Your second approach makes sense, however–there are other, cleverer ways with Python, I believe, but I’m not sufficiently familiar with them that I feel comfortable in recommending them. You’ll presumably want to convert the textual data in the file into actual floats–it’s possible that Point3 can do this automatically, but if not, you can convert a string to a float simply by calling “float(myString)”, where “myString” is the variable containing your string.

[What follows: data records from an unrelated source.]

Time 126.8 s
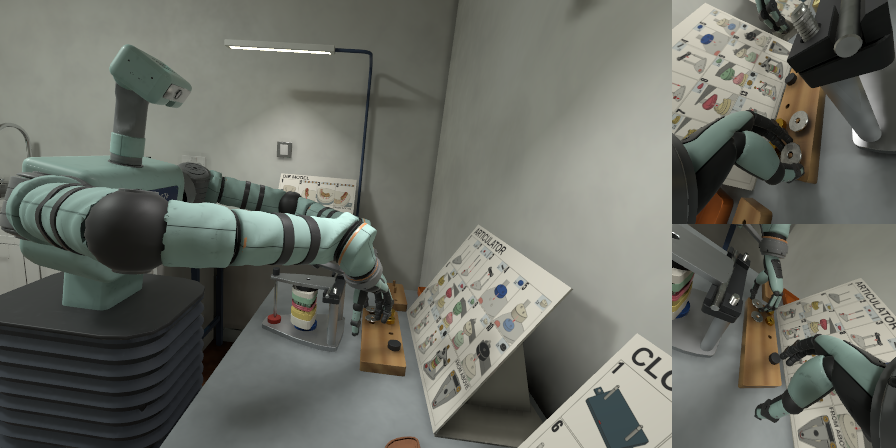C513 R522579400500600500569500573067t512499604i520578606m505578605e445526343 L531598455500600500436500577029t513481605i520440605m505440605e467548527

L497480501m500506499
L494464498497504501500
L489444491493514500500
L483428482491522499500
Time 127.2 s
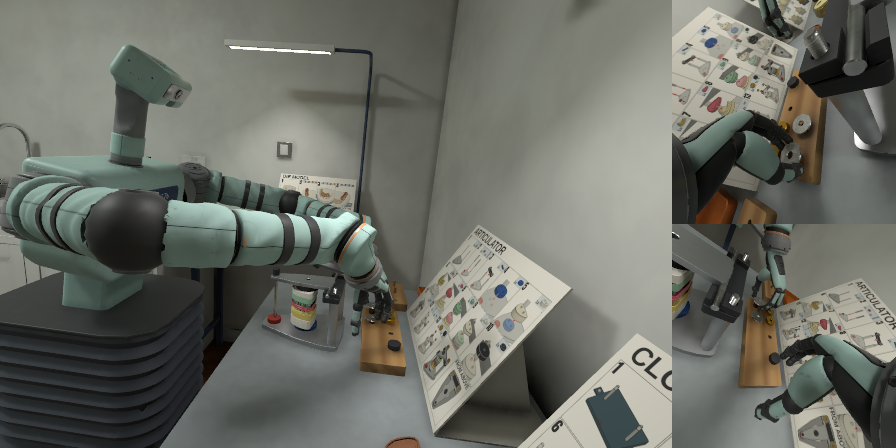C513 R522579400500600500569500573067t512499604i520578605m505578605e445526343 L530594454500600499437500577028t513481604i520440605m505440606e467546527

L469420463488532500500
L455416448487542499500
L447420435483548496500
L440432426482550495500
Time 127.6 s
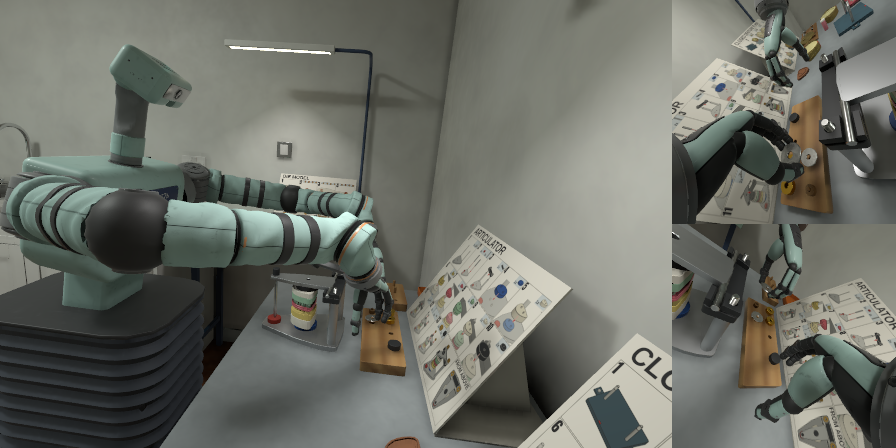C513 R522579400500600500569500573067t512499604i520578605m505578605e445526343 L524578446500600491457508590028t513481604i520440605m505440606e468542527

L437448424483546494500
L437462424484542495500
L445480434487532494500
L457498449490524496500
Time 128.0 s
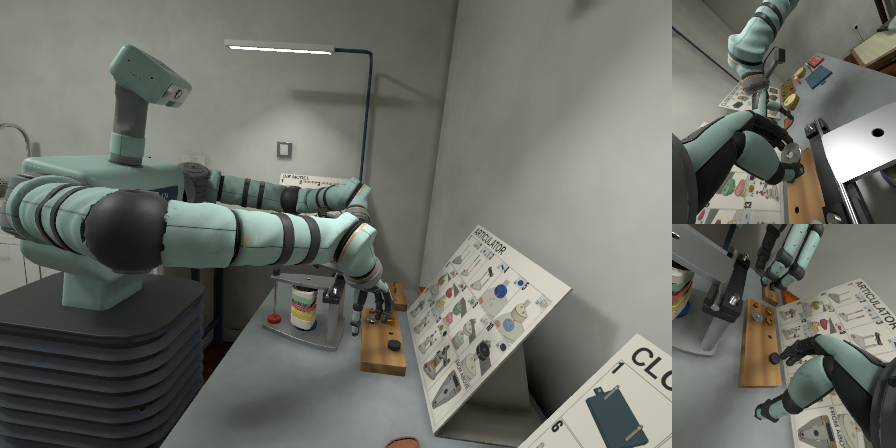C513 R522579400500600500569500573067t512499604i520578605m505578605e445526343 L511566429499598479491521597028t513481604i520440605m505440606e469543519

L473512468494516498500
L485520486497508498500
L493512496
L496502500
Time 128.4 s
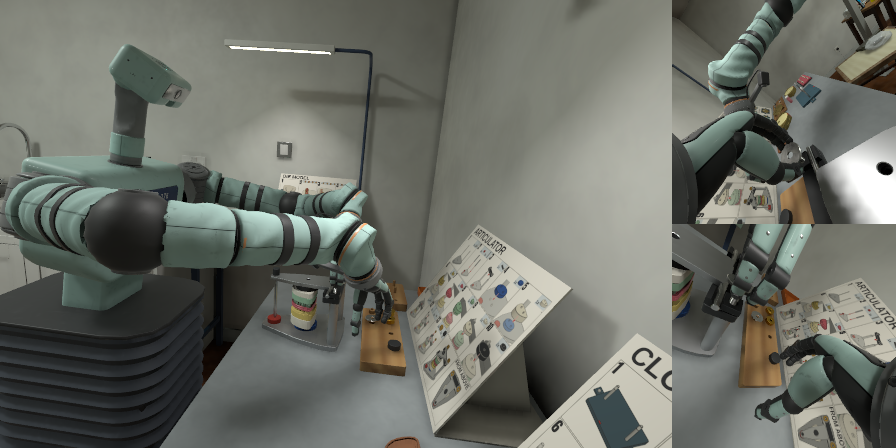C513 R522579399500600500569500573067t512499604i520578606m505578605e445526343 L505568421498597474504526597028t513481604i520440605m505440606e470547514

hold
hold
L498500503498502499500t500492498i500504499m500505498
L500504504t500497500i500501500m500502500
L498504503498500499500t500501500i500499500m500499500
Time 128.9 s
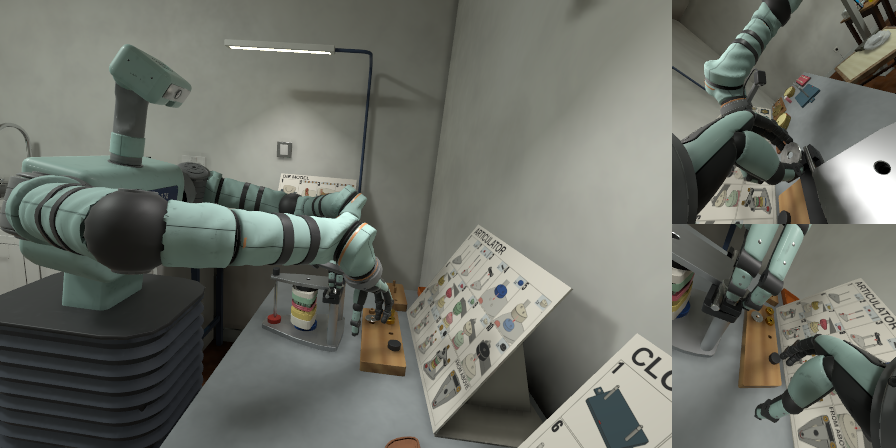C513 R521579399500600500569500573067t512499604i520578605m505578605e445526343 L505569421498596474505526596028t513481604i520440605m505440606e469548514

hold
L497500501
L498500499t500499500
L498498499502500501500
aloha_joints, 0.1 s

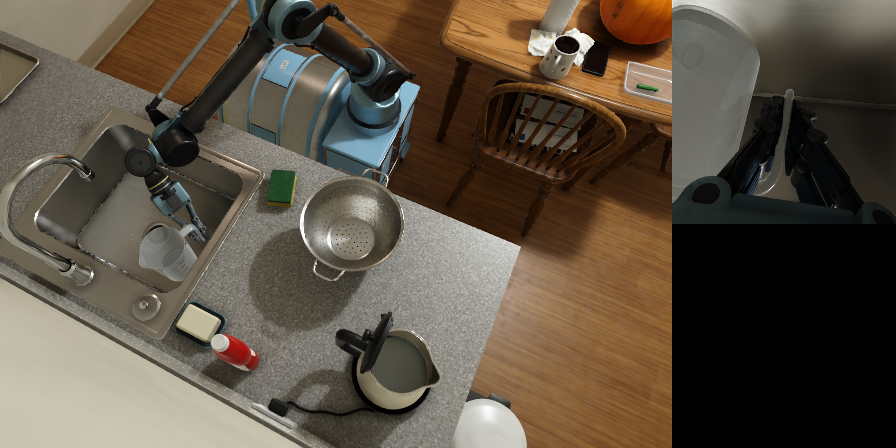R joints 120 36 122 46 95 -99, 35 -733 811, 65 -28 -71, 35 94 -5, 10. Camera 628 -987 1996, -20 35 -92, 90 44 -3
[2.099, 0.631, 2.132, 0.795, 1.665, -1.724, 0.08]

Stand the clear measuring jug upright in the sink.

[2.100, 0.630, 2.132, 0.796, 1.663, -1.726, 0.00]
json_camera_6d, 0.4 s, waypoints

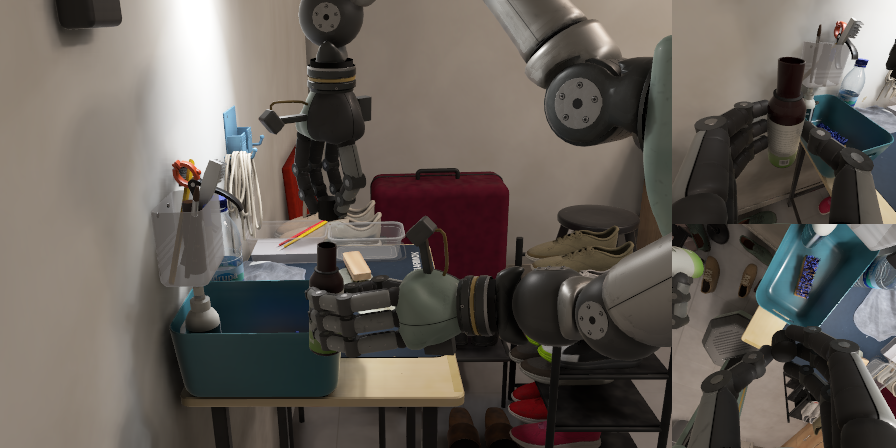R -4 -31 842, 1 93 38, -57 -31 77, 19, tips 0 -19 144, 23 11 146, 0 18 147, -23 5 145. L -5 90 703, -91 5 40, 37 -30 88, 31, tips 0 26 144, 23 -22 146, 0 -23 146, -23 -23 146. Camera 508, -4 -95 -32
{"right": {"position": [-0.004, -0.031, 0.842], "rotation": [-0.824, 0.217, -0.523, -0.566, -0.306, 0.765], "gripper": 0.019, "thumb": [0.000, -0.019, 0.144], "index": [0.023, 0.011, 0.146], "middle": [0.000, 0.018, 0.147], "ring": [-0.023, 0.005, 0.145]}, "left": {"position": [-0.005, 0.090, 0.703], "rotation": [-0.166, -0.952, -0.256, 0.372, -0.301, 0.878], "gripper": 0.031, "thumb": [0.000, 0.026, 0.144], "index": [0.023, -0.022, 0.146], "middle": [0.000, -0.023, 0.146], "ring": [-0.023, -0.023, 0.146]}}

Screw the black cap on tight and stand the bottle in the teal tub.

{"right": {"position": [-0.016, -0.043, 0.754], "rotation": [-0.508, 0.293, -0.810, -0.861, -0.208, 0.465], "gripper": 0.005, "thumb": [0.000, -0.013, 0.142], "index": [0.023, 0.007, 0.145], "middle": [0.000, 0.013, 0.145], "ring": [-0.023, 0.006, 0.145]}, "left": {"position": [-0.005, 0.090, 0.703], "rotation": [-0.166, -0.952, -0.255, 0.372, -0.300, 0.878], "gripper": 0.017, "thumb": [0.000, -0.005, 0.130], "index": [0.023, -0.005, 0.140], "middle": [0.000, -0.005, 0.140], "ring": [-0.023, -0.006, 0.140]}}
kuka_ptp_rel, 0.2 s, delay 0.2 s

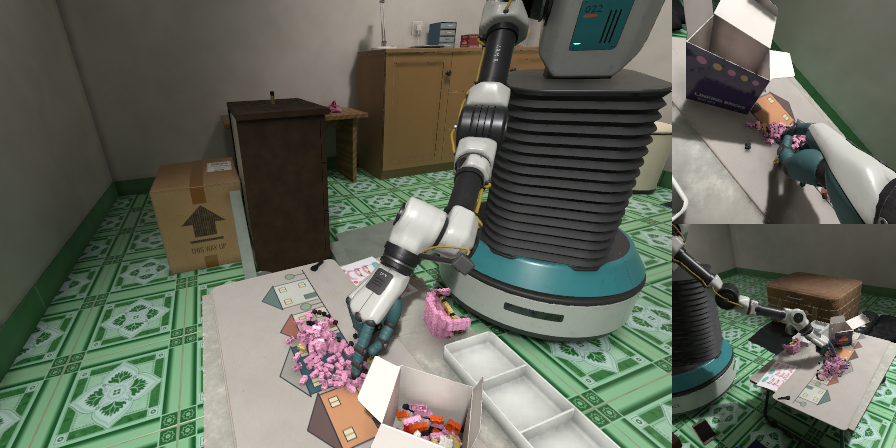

def sphereTargets(self, N):
	
		coordinates = []
		angles = []
		points = {}
		targets = {}
		
		with open("packings/pack3-"+str(N)+".txt") as data:
			unpack = [coordinates.append(float(lines)) for lines in data]
		
		with open("packings/angles.txt") as file:
			unpack = [angles.append(float(digits[8:20])) for digits in file]
				
		for n in range(3, N * 3 + 3, 3):
			points[n/3-1] = Point3(coordinates[n-3], coordinates[n-2], coordinates[n-1])
		
		for n in range(N):
			
			# Load the models and their textures
			targets[n] = loader.loadModel("/c/Panda3D-1.8.1/samples/Solar-System/models/planet_sphere")
			target_tex = loader.loadTexture("/c/Panda3D-1.8.1/samples/Solar-System/models/mercury_1k_tex.jpg")
			targets[n].setTexture(target_tex, 1)
			
			# Find the radius of the small spheres
			angleRad = angles[N-13] * math.pi/180.0
			cscAngle = 1.0/math.sin(angleRad/2.0)
			radius = 1.0/(cscAngle - 1.0)
			
			# And position them around the sphere
			targets[n].reparentTo(render)
			targets[n].setScale(radius/2)
			targets[n].setPos(points[n])

Ok, this works for me. I went to the Wolfram Math page for Spherical Code and learned that the above works for 13 spheres or more, and that there are specific distributions for a number of spheres below 13, such as the vertices of the platonic solids. Sorry for all the trouble, but it was nice having your input.